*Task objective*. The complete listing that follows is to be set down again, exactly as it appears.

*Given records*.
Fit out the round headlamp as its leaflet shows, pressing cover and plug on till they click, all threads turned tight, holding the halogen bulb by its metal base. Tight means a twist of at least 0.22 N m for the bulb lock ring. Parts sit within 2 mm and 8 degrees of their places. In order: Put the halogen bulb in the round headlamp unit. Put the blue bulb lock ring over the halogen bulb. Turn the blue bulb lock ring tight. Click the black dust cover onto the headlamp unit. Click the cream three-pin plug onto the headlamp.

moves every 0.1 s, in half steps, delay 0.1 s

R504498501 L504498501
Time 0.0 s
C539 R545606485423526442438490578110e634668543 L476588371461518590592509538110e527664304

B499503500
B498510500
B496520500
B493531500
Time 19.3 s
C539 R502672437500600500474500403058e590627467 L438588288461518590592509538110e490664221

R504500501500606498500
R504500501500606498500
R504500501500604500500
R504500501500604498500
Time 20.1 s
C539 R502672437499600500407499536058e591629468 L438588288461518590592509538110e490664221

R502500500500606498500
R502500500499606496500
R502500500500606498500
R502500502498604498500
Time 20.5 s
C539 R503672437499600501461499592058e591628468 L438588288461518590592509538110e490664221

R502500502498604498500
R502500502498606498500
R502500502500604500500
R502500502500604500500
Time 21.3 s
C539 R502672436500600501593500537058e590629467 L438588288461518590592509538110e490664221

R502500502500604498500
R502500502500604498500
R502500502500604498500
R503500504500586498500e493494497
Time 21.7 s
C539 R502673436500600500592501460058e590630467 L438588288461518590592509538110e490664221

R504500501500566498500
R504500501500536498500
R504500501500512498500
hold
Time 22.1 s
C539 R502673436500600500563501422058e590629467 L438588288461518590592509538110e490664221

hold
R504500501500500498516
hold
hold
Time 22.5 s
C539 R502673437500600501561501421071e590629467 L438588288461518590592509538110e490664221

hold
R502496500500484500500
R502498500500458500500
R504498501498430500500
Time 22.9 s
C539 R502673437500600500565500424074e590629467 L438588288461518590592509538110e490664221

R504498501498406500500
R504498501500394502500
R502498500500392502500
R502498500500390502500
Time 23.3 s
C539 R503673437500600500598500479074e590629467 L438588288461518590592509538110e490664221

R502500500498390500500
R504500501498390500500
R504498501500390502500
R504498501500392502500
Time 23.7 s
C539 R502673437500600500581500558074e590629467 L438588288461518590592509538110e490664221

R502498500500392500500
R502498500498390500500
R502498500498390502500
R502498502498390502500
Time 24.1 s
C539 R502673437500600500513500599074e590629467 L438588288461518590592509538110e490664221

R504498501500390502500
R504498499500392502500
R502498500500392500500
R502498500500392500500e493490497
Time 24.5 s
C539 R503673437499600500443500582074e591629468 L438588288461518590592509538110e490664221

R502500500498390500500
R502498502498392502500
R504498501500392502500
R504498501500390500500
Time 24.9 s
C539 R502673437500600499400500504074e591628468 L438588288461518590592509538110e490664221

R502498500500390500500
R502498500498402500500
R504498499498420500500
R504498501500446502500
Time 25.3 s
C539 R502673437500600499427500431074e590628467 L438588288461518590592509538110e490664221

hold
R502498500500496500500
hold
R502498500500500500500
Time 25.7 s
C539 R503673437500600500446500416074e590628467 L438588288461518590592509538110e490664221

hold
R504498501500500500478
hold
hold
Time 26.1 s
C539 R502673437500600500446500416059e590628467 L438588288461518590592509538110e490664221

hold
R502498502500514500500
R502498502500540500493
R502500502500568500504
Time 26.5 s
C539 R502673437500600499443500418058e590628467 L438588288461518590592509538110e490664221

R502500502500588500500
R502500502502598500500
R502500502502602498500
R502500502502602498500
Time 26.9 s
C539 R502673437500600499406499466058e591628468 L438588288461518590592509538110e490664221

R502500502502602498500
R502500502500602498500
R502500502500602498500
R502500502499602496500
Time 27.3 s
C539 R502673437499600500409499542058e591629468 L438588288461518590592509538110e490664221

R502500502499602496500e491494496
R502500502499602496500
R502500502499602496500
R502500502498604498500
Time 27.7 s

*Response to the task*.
Fit out the round headlamp as its leaflet shows, pressing cover and plug on till they click, all threads turned tight, holding the halogen bulb by its metal base. Tight means a twist of at least 0.22 N m for the bulb lock ring. Parts sit within 2 mm and 8 degrees of their places. In order: Put the halogen bulb in the round headlamp unit. Put the blue bulb lock ring over the halogen bulb. Turn the blue bulb lock ring tight. Click the black dust cover onto the headlamp unit. Click the cream three-pin plug onto the headlamp.

moves every 0.1 s, in half steps, delay 0.1 s

R504498501 L504498501
Time 0.0 s
C539 R545606485423526442438490578110e634668543 L476588371461518590592509538110e527664304

B499503500
B498510500
B496520500
B493531500
Time 19.3 s
C539 R502672437500600500474500403058e590627467 L438588288461518590592509538110e490664221

R504500501500606498500
R504500501500606498500
R504500501500604500500
R504500501500604498500
Time 20.1 s
C539 R502672437499600500407499536058e591629468 L438588288461518590592509538110e490664221

R502500500500606498500
R502500500499606496500
R502500500500606498500
R502500502498604498500
Time 20.5 s
C539 R503672437499600501461499592058e591628468 L438588288461518590592509538110e490664221

R502500502498604498500
R502500502498606498500
R502500502500604500500
R502500502500604500500
Time 21.3 s
C539 R502672436500600501593500537058e590629467 L438588288461518590592509538110e490664221

R502500502500604498500
R502500502500604498500
R502500502500604498500
R503500504500586498500e493494497
Time 21.7 s
C539 R502673436500600500592501460058e590630467 L438588288461518590592509538110e490664221

R504500501500566498500
R504500501500536498500
R504500501500512498500
hold
Time 22.1 s
C539 R502673436500600500563501422058e590629467 L438588288461518590592509538110e490664221

hold
R504500501500500498516
hold
hold
Time 22.5 s
C539 R502673437500600501561501421071e590629467 L438588288461518590592509538110e490664221

hold
R502496500500484500500
R502498500500458500500
R504498501498430500500
Time 22.9 s
C539 R502673437500600500565500424074e590629467 L438588288461518590592509538110e490664221

R504498501498406500500
R504498501500394502500
R502498500500392502500
R502498500500390502500
Time 23.3 s
C539 R503673437500600500598500479074e590629467 L438588288461518590592509538110e490664221

R502500500498390500500
R504500501498390500500
R504498501500390502500
R504498501500392502500
Time 23.7 s
C539 R502673437500600500581500558074e590629467 L438588288461518590592509538110e490664221

R502498500500392500500
R502498500498390500500
R502498500498390502500
R502498502498390502500
Time 24.1 s
C539 R502673437500600500513500599074e590629467 L438588288461518590592509538110e490664221

R504498501500390502500
R504498499500392502500
R502498500500392500500
R502498500500392500500e493490497
Time 24.5 s
C539 R503673437499600500443500582074e591629468 L438588288461518590592509538110e490664221

R502500500498390500500
R502498502498392502500
R504498501500392502500
R504498501500390500500
Time 24.9 s
C539 R502673437500600499400500504074e591628468 L438588288461518590592509538110e490664221

R502498500500390500500
R502498500498402500500
R504498499498420500500
R504498501500446502500
Time 25.3 s
C539 R502673437500600499427500431074e590628467 L438588288461518590592509538110e490664221

hold
R502498500500496500500
hold
R502498500500500500500
Time 25.7 s
C539 R503673437500600500446500416074e590628467 L438588288461518590592509538110e490664221

hold
R504498501500500500478
hold
hold
Time 26.1 s
C539 R502673437500600500446500416059e590628467 L438588288461518590592509538110e490664221

hold
R502498502500514500500
R502498502500540500493
R502500502500568500504
Time 26.5 s
C539 R502673437500600499443500418058e590628467 L438588288461518590592509538110e490664221

R502500502500588500500
R502500502502598500500
R502500502502602498500
R502500502502602498500
Time 26.9 s
C539 R502673437500600499406499466058e591628468 L438588288461518590592509538110e490664221

R502500502502602498500
R502500502500602498500
R502500502500602498500
R502500502499602496500
Time 27.3 s
C539 R502673437499600500409499542058e591629468 L438588288461518590592509538110e490664221

R502500502499602496500e491494496
R502500502499602496500
R502500502499602496500
R502500502498604498500
Time 27.7 s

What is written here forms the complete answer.